Double Derivative of f(x) = (-5x^2+3x)/(2x^2-5)

[f22archrer]

Homework Statement

f(x) = (-5x^2+3x) / (2x^2-5)

Homework Equations

f 'x)=
(-6x^2+50x-15) / ( 2x^2-5)^2

The Attempt at a Solution

f ''x= ?

 

[berkeman]

Homework Statement

f(x) = (-5x^2+3x) / (2x^2-5)

Homework Equations

f 'x)=
(-6x^2+50x-15) / ( 2x^2-5)^2

The Attempt at a Solution

f ''x= ?

Can you please show all the steps you used to take the first derivative?

 

[f22archrer]

f'(x) = (2x^2 -5)((-10x+3) -(-5x^2+3x)4x) / 2x^2-5
= -20x^3 +6x^2+50x-15+20x^3-12x^2 / (2x^ - 5)^2
= -6x^2 +50x-15 / (2x^2 - 5)^2

 

[berkeman]

f'(x) = (2x^2 -5)((-10x+3) -(-5x^2+3x)4x) / 2x^2-5
= -20x^3 +6x^2+50x-15+20x^3-12x^2 / (2x^ - 5)^2
= -6x^2 +50x-15 / (2x^2 - 5)^2

Thanks, that makes it much easier to check.
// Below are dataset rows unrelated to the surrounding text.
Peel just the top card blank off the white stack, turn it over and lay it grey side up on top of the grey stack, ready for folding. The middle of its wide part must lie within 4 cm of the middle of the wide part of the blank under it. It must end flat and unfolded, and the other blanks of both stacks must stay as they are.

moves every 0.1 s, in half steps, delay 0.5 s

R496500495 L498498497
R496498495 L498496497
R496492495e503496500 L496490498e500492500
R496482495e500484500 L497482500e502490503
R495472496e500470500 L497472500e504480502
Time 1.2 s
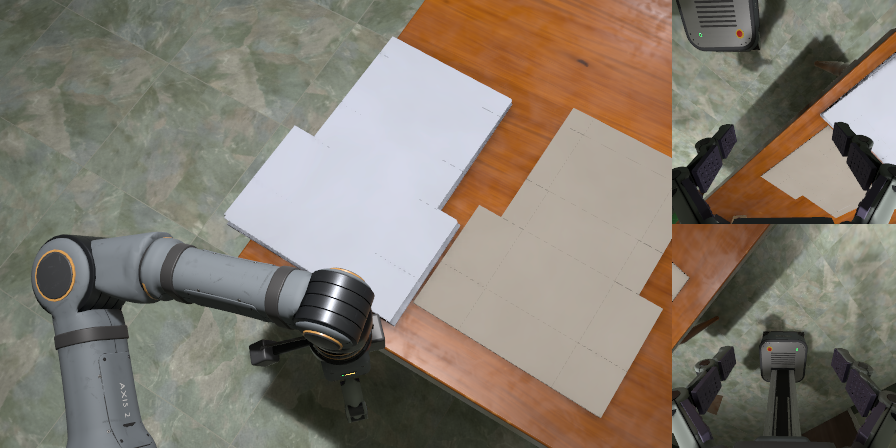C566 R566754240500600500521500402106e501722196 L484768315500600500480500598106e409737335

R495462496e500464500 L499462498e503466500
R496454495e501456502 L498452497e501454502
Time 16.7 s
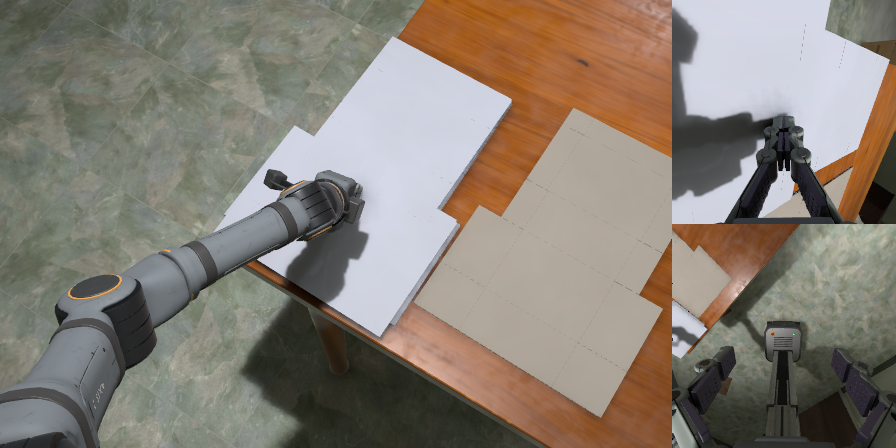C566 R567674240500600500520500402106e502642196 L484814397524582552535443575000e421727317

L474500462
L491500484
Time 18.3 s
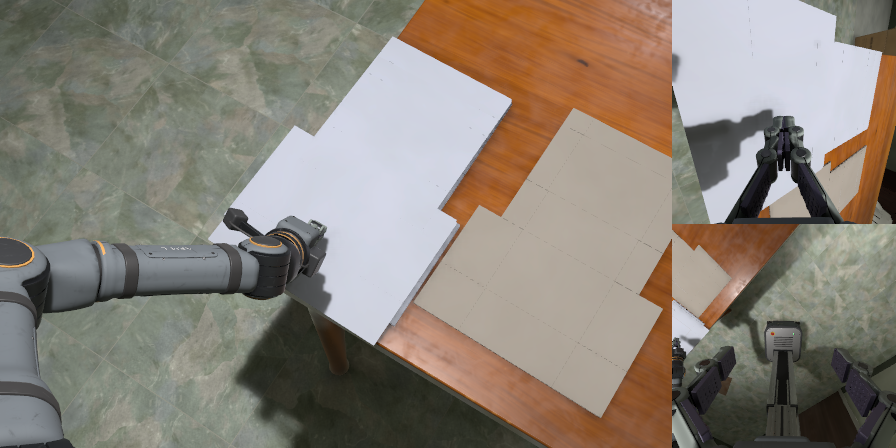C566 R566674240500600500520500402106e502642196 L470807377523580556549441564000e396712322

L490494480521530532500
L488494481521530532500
I think it's correct so far, now just apply the quotient rule one more time to get the second derivative...

 

[lurflurf]

Either use the quotient rule on your first derivative (which is right), or use the second derivative quotient rule, or use the product rule.

\left( \dfrac{u}{v} \right) ^{\prime \prime}=\dfrac{u^{\prime \prime} v^2-2u^\prime v v^\prime+2u (v^\prime)^2-u v^{\prime \prime}}{v^3}

 

[SammyS]

f'(x) = ((2x^2 -5)( -10x+3) -(-5x^2+3x)4x) / (2x^2-5) ²

= (-20x^3 +6x^2+50x-15+20x^3-12x^2 ) / (2x^ - 5)^2

= ( -6x^2 +50x-15 ) / (2x^2 - 5)^2

It helps to use sufficient number of parentheses. A little spacing can also help.